NASA prepares the SLS moon rocket for launch

NASA prepares the SLS moon rocket for launch

Overnight on Tuesday, NASA’s Space Launch System moon rocket was ready for a voyage back to its launch pad in preparation for its long-awaited inaugural flight at the end of the month.

A powerful crawler-transporter from the Apollo era, carrying the 3.5-million-pound, 322-foot-tall SLS rocket and its 10.5-million-pound mobile launch platform, was expected to depart the Vehicle Assembly Building at the Kennedy Space Center at approximately 9 p.m. EDT to begin the 4.2 mile journey to pad 39B.

 

As soon as the mobile launcher is placed onto the pad’s pedestals early Wednesday morning, engineers will connect power, data, propellant lines, water lines, and other systems to ready the rocket for thorough pre-launch testing and checkout.

 

If everything goes well, the team will begin a 46-hour 10-minute countdown at 10:23 a.m. EDT on August 27, setting the scene for launch at 8:33 a.m. on Monday, August 29, marking the beginning of a 42-day mission to send an unmanned Orion crew capsule around the moon and back.

 

 

Depending on the ever-changing locations of Earth and the moon, and the need to refill spaceport propellant inventories, backup launch options are possible on September 2 and 5. NASA would then transport the SLS back to the VAB to replace batteries and other systems, postponing the launch until later in the autumn.

 

The objective of the Artemis 1 mission is to validate the performance of the SLS, test the solar-powered Orion crew capsule in deep space, and ensure that the ship’s 16.5-foot-wide heat shield would protect it through a hellish high-speed descent back to Earth’s atmosphere.

 

Assuming a timely launch, the Orion spacecraft is scheduled to splashdown in the Pacific Ocean west of San Diego on October 10 at 11:53 a.m. EDT.

 

If the test flight is successful, NASA aims to launch four humans on the second flight of the SLS rocket, Artemis 2, in 2024, followed by a third mission that will deliver the first woman and the next man to the moon’s surface in 2025-26.

 

The SLS is the world’s most powerful operational rocket, combining two longer shuttle-heritage solid-fuel boosters and four improved shuttle-era RS-25 engines to provide 8.8 million pounds of thrust at launch, 15% more than NASA’s famed Saturn 5 moon rocket.

 

The SLS is capable of launching almost 30 tons to the moon in its first “block 1” configuration. Planned variations with a more powerful upper stage and improved boosters will be able to transport roughly 50 tons to the moon on a single mission.

 

SpaceX is constructing a bigger, more powerful Super Heavy-Starship with twice the capacity, but it cannot accomplish this feat in a single voyage.
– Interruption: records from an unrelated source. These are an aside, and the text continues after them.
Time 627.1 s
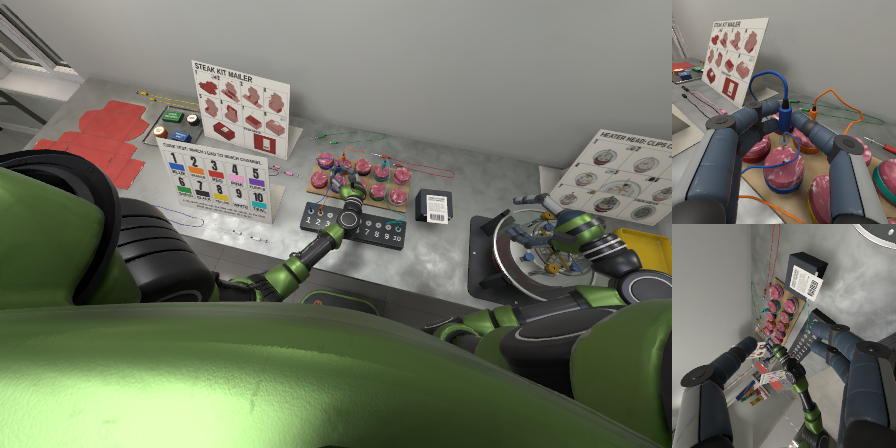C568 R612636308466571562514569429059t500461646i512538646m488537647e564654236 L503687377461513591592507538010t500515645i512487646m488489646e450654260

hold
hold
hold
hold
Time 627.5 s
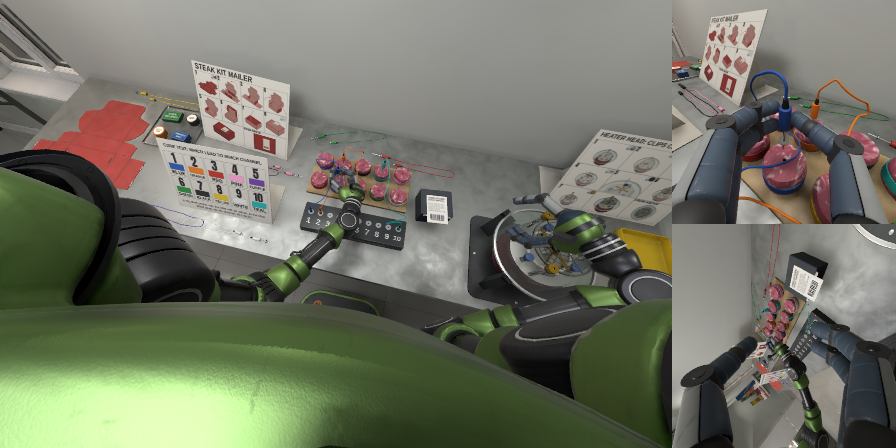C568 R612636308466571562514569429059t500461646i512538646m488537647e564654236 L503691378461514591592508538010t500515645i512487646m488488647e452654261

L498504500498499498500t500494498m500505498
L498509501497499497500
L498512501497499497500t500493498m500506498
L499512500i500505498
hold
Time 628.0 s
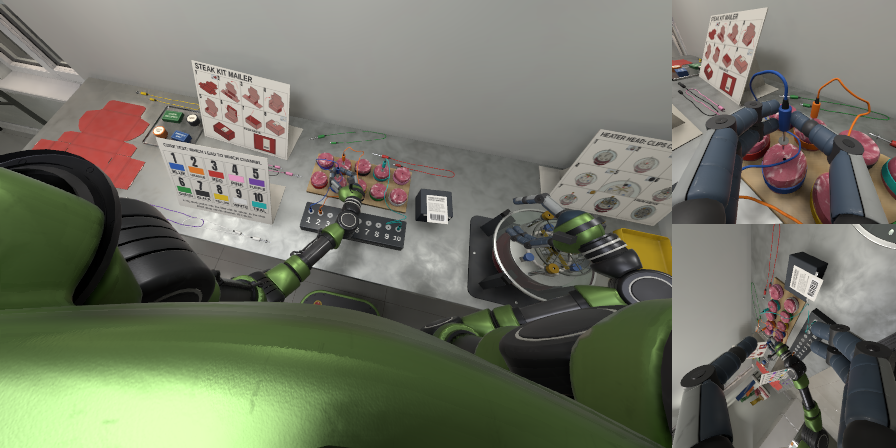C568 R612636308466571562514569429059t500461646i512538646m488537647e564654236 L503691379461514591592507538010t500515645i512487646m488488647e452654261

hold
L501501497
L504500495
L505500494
Before sailing for outer space, the reusable Starship is meant to refuel in Earth’s orbit.

 

Last year, NASA conducted a full-duration test fire of the SLS core stage made by Boeing and its four Aerojet Rocketdyne RS-25 engines at the Stennis Space Center in Mississippi. The launcher was subsequently sent to Florida, where the United Launch Alliance-supplied second stage and Lockheed Martin-built Orion spacecraft were connected.

 

Engineers conducted four dress-rehearsal countdowns to clear the way for launch, but the tests were marred by ground-system issues, a stuck helium valve, and two problematic hydrogen leaks, one at the point where the main fuel line connects to the base of the core stage and another in a smaller fitting used to help cool the main engines.

 

Hydrogen leaks are notoriously difficult to detect and repair, since they only manifest when very cold propellant flows through the lines and fittings. Repairs must be conducted at room temperature.

 

Engineers successfully fixed the umbilical fitting, which functioned correctly during the second fuelling test. However, the “bleed” line for the main engine, which was fixed in the VAB after the most recent countdown rehearsal, has not yet been retested under cryogenic conditions. Not until the SLS is fuelled for launch on August 29 will this occur.